Des attaquants exploitent les failles des infrastructures IA pour dérober les clés d'accès aux services cloud, pendant que des données massives de patrimoine foncier s'échappent des bases publiques, et que les organisations découvrent trop tard que leurs sauvegardes ne suffisent pas à sortir du chaos ransomware.

Retrouve les trois articles à la une du jour :

  • Faille CVE-2026-0768 dans Langflow : des attaquants ciblent les composants Python pour exfiltrer des clés AWS et OpenAI
  • Le groupe ZeroBytes pirate le portail public Zéro logement vacant et expose 149 millions de données foncières et personnelles
  • Enquête Omdia : la capacité de récupération après un ransomware chute, avec seulement 39 % de restaurations réussies

Des attaquants exploitent une faille Langflow pour voler des clés d'API

Des acteurs malveillants exploitent la CVE-2026-0768, une vulnérabilité d'exécution de code à distance non authentifiée dans Langflow, une plateforme Python open-source pour bâtir des applications IA. VulnCheck a détecté au moins 50 tentatives d'exploitation durant le week-end, un total monté à 360 au 1er septembre 2026, ciblant principalement ses honeypots britanniques depuis la Russie.

La faille, notée critique et corrigée dans la version 1.11.6, réside dans le validateur de code de l'éditeur de composants.

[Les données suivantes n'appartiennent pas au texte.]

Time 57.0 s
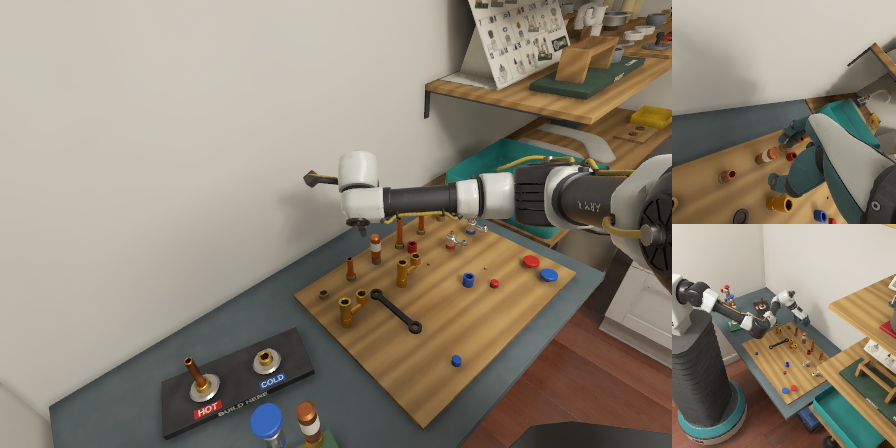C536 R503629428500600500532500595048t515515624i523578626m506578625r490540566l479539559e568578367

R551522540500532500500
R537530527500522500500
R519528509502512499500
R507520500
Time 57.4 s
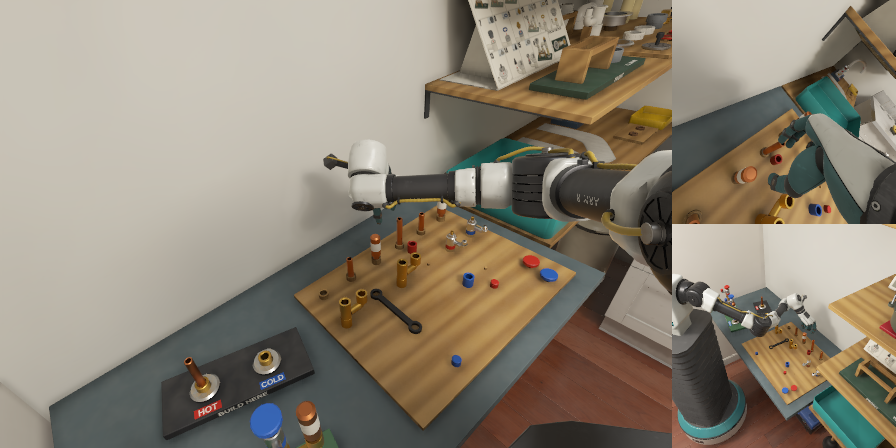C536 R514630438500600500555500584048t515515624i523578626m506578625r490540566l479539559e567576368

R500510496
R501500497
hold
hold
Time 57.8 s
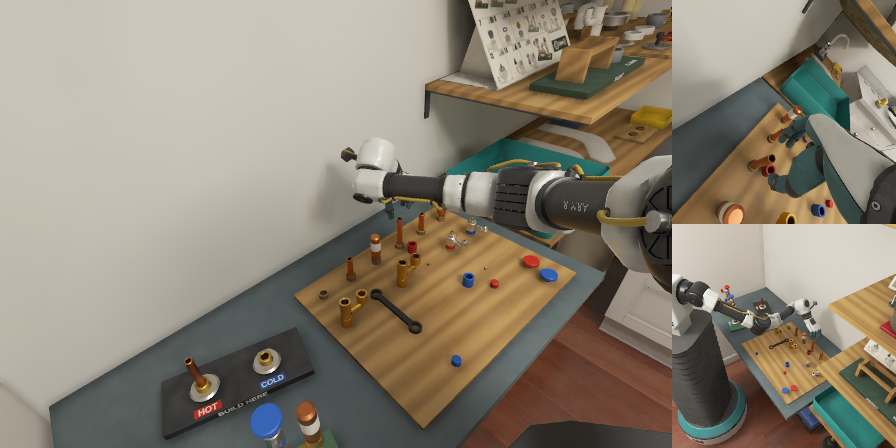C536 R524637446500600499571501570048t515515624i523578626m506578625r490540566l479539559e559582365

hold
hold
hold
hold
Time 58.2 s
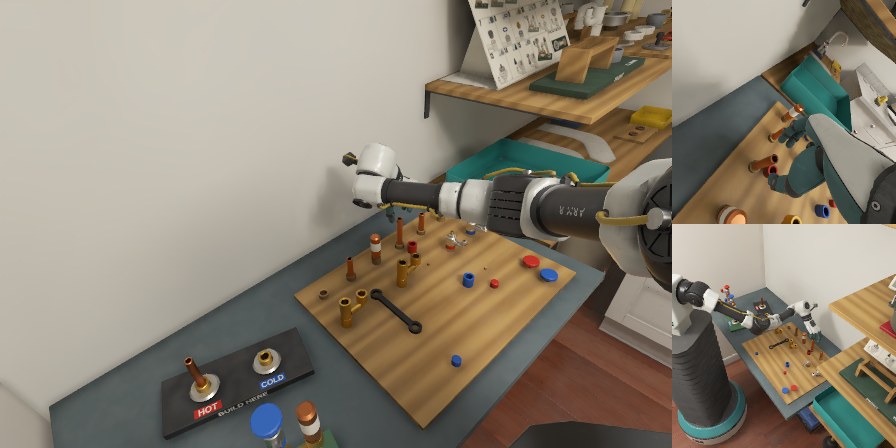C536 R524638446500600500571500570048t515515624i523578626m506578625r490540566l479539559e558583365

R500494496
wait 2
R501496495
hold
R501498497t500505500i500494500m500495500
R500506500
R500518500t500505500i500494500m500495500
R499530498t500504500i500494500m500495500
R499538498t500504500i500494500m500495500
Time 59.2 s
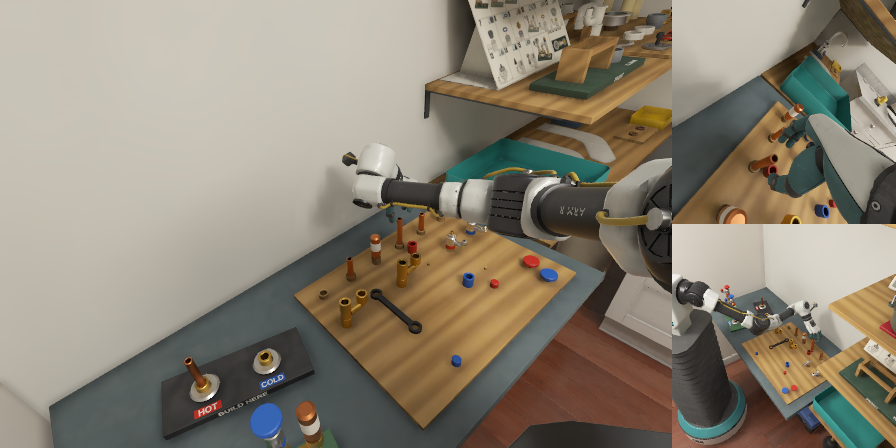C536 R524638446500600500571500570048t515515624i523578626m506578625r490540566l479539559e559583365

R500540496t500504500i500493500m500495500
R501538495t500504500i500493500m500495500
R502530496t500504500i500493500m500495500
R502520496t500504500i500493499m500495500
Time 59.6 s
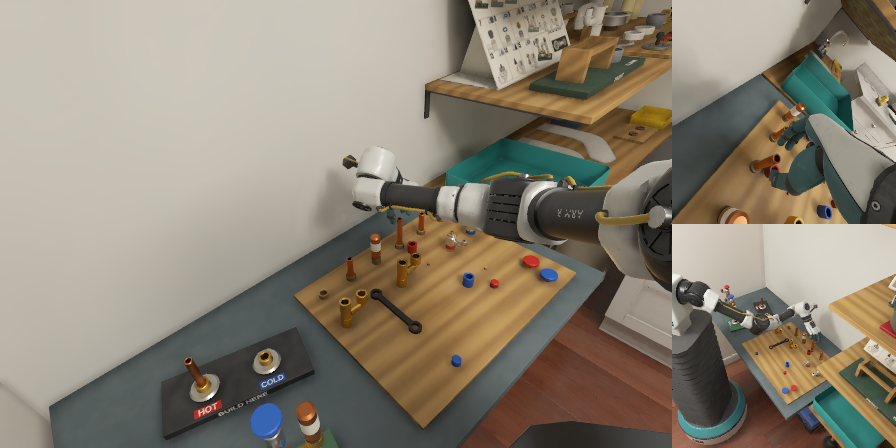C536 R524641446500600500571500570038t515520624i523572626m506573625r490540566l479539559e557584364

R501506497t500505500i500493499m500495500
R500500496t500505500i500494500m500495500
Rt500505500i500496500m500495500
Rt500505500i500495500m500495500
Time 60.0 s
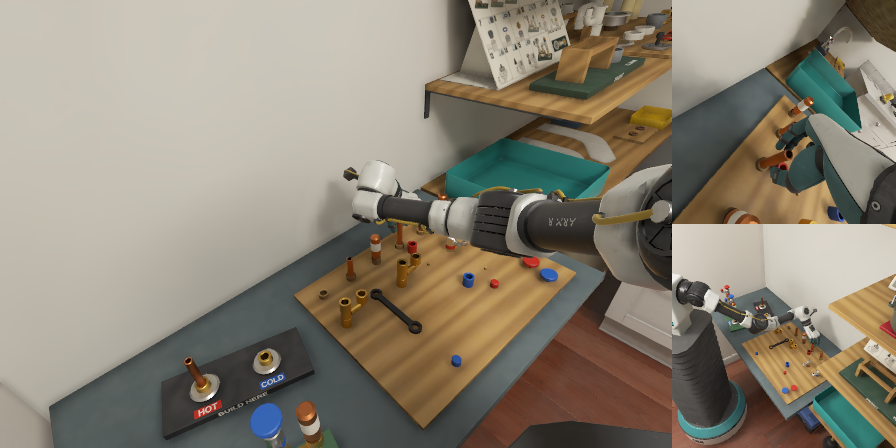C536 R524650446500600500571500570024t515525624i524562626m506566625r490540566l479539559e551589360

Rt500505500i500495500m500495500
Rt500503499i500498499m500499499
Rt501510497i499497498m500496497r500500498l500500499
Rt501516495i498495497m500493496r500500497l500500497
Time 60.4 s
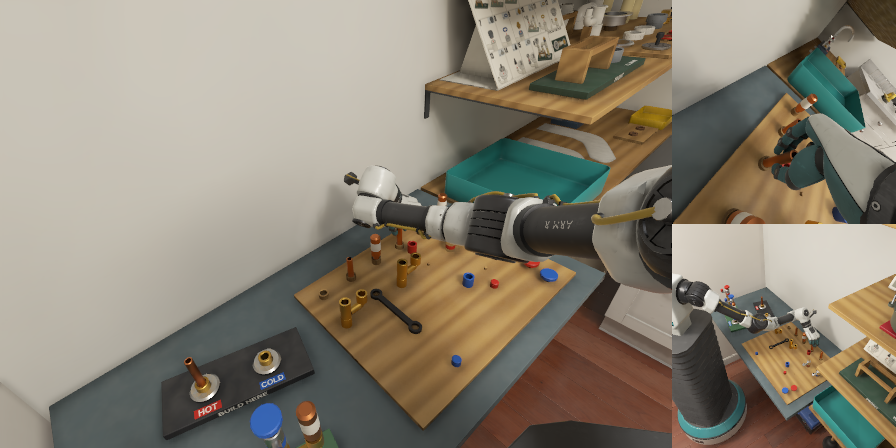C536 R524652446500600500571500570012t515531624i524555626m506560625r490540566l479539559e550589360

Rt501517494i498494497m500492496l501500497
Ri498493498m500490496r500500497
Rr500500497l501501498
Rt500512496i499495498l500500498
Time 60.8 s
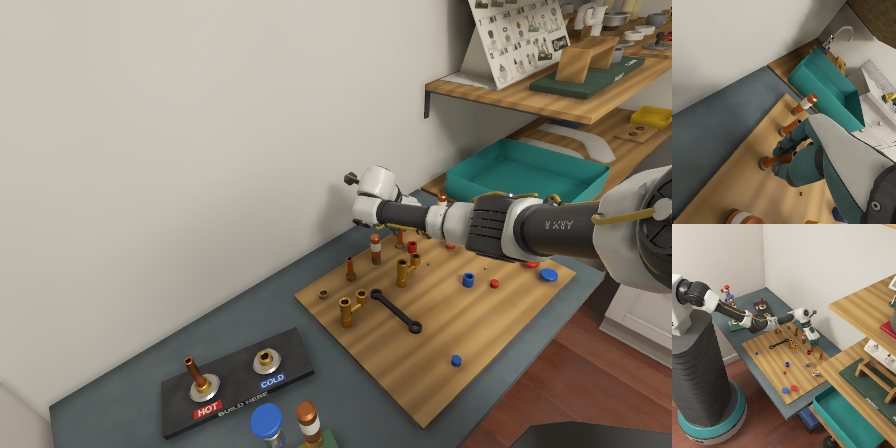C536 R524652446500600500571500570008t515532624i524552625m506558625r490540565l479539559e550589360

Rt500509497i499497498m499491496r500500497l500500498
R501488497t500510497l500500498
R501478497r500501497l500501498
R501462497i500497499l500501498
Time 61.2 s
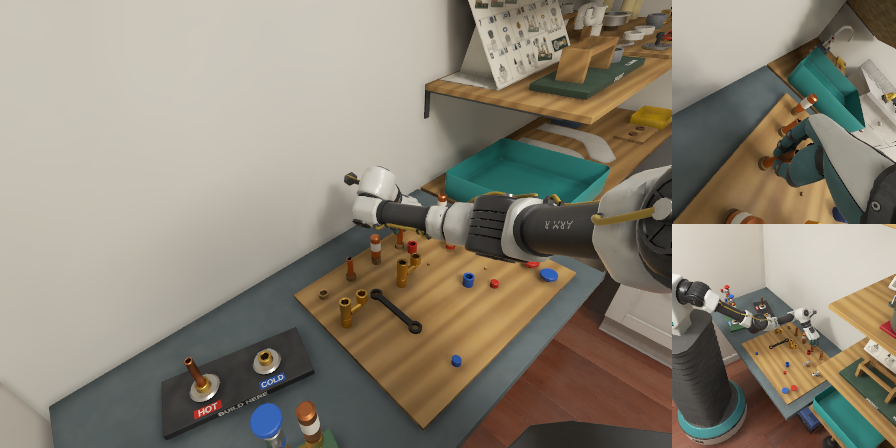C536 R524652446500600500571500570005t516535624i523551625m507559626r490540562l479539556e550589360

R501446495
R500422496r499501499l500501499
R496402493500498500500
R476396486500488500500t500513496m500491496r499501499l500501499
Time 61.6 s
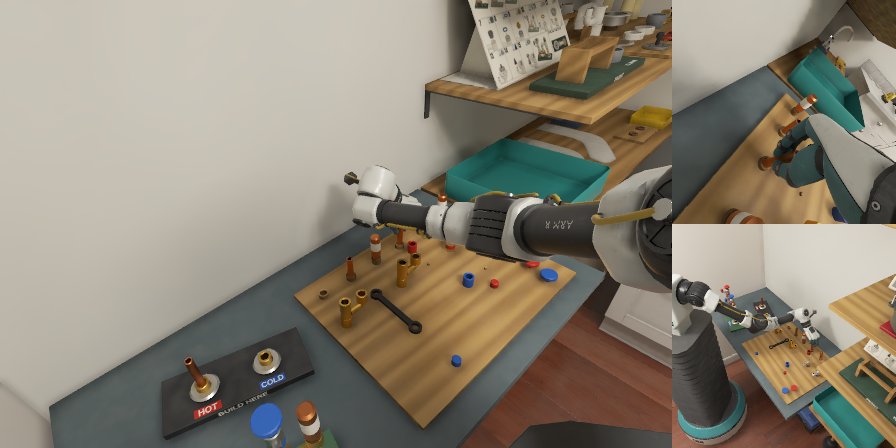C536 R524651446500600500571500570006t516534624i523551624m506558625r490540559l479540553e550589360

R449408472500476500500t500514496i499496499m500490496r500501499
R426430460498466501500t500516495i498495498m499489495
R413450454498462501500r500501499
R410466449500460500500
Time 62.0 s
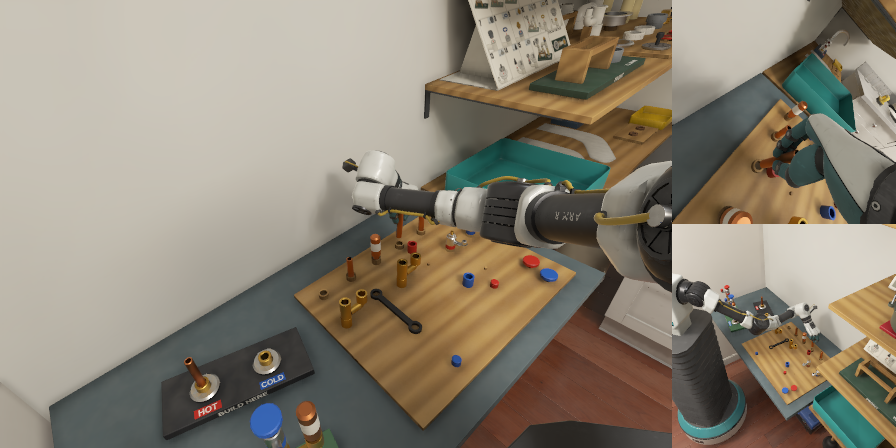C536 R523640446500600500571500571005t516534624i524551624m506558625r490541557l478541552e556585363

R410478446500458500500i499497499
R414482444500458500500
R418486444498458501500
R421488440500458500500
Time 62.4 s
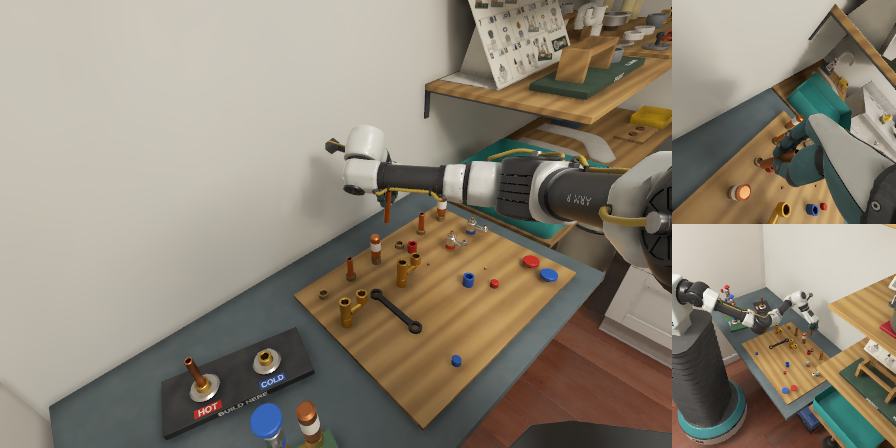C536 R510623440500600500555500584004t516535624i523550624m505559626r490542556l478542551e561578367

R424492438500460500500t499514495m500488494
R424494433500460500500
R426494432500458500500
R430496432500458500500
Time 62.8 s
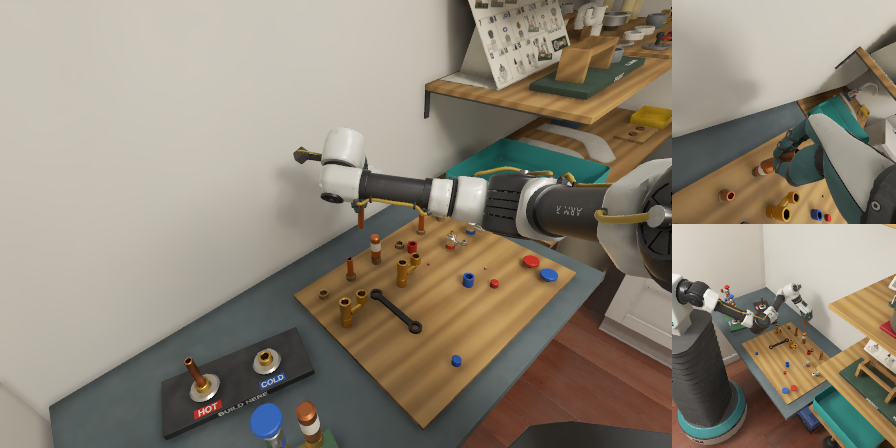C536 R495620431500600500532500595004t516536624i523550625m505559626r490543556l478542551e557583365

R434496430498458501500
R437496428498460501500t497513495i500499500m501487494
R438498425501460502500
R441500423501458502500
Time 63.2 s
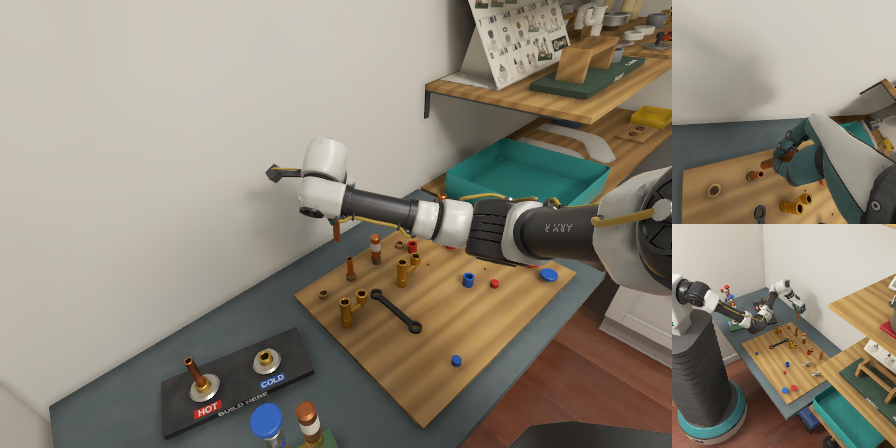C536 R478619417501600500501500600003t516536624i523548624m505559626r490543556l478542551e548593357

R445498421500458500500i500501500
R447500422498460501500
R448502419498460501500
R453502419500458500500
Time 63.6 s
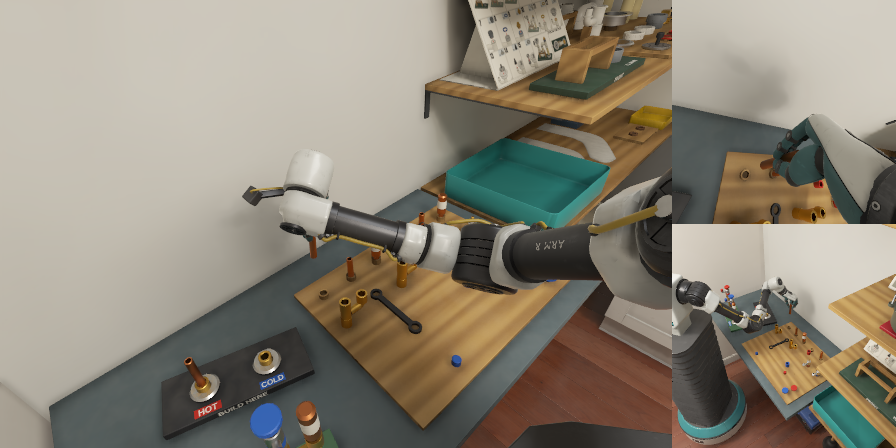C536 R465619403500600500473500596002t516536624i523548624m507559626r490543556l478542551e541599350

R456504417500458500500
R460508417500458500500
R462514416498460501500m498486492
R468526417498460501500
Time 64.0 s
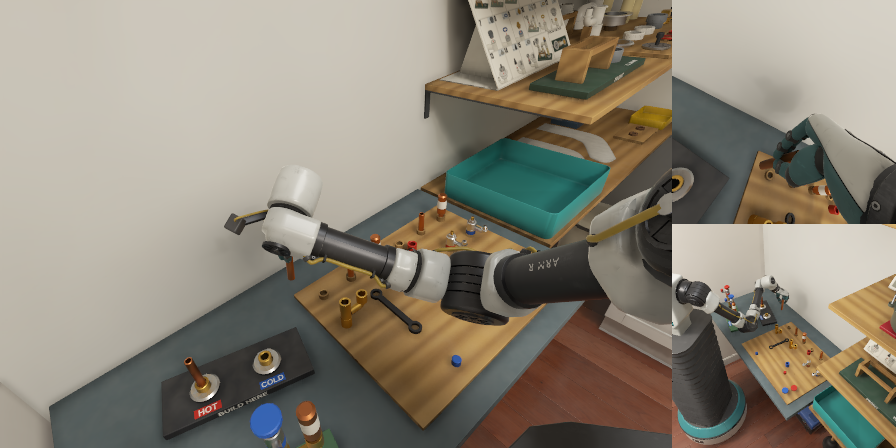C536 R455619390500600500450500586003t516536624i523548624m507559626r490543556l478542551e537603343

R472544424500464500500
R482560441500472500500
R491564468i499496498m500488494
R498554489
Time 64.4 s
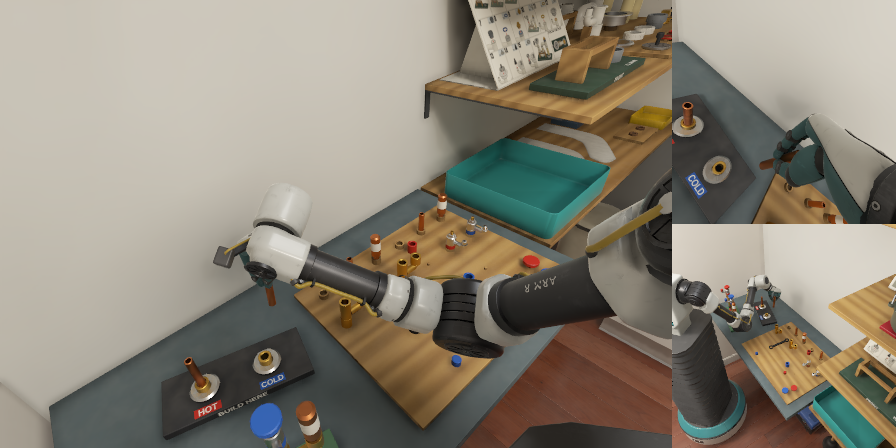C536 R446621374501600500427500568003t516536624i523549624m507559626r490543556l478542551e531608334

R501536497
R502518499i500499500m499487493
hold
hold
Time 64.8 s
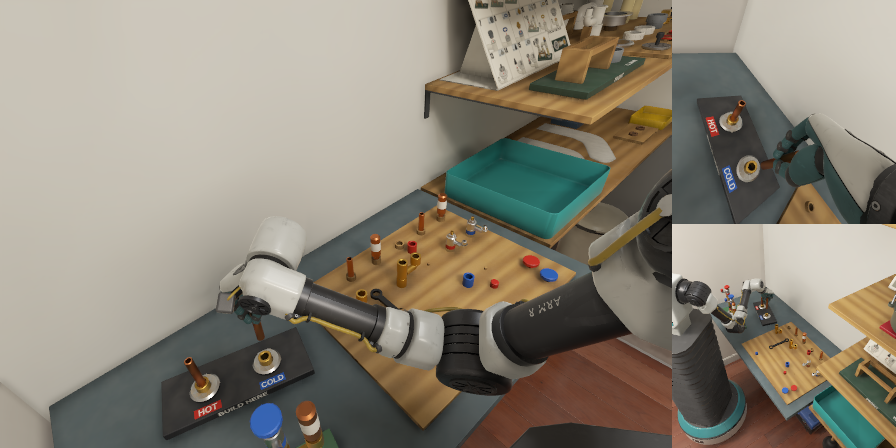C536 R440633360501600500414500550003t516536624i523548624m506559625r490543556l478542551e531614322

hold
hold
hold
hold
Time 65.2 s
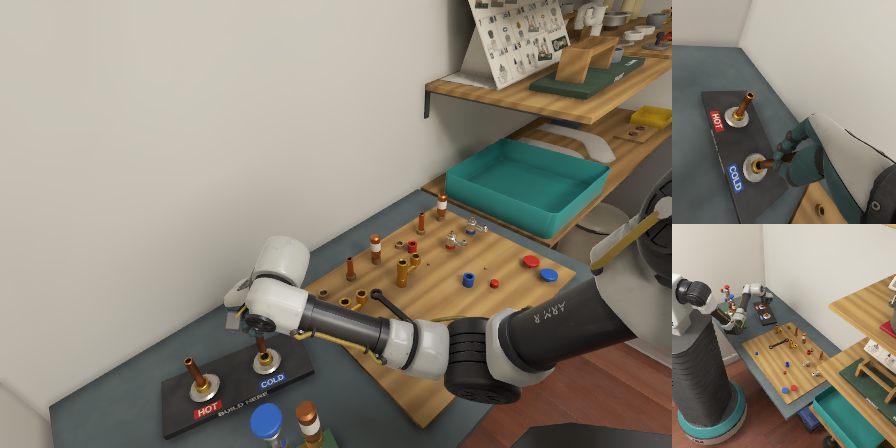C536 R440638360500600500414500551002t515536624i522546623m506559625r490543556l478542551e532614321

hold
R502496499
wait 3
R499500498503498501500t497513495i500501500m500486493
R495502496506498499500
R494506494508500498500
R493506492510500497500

Elle permet d'exécuter du code Python arbitraire avec les privilèges root sans authentification. Selon la chercheuse Caitlin Condon, les attaquants interrogent les variables d'environnement (LANGFLOW_SUPERUSER, OPENAI_API, AWS_ACCESS, AWS_SECRET*) et lisent /root/.cache/langflow/secret_key pour récupérer des identifiants d'administration, des clés AWS et des tokens OpenAI.

Points d'attention

  • Aucun exploit public (PoC) n'a été répertorié pour cette faille, ce qui suggère que les attaquants disposent d'un code développé en interne ou partagé dans des cercles restreints.
  • Langflow a déjà été visé par cinq autres CVE exploitées en 2026, dont CVE-2026-33017 exploitée dans les 24 heures suivant sa divulgation, témoignant d'un intérêt soutenu des attaquants pour cette plateforme.
  • L'édition de composants permet d'injecter directement du code Python sans validation préalable, transformant une fonctionnalité légitime de personnalisation en vecteur d'attaque immédiat avec privilèges root.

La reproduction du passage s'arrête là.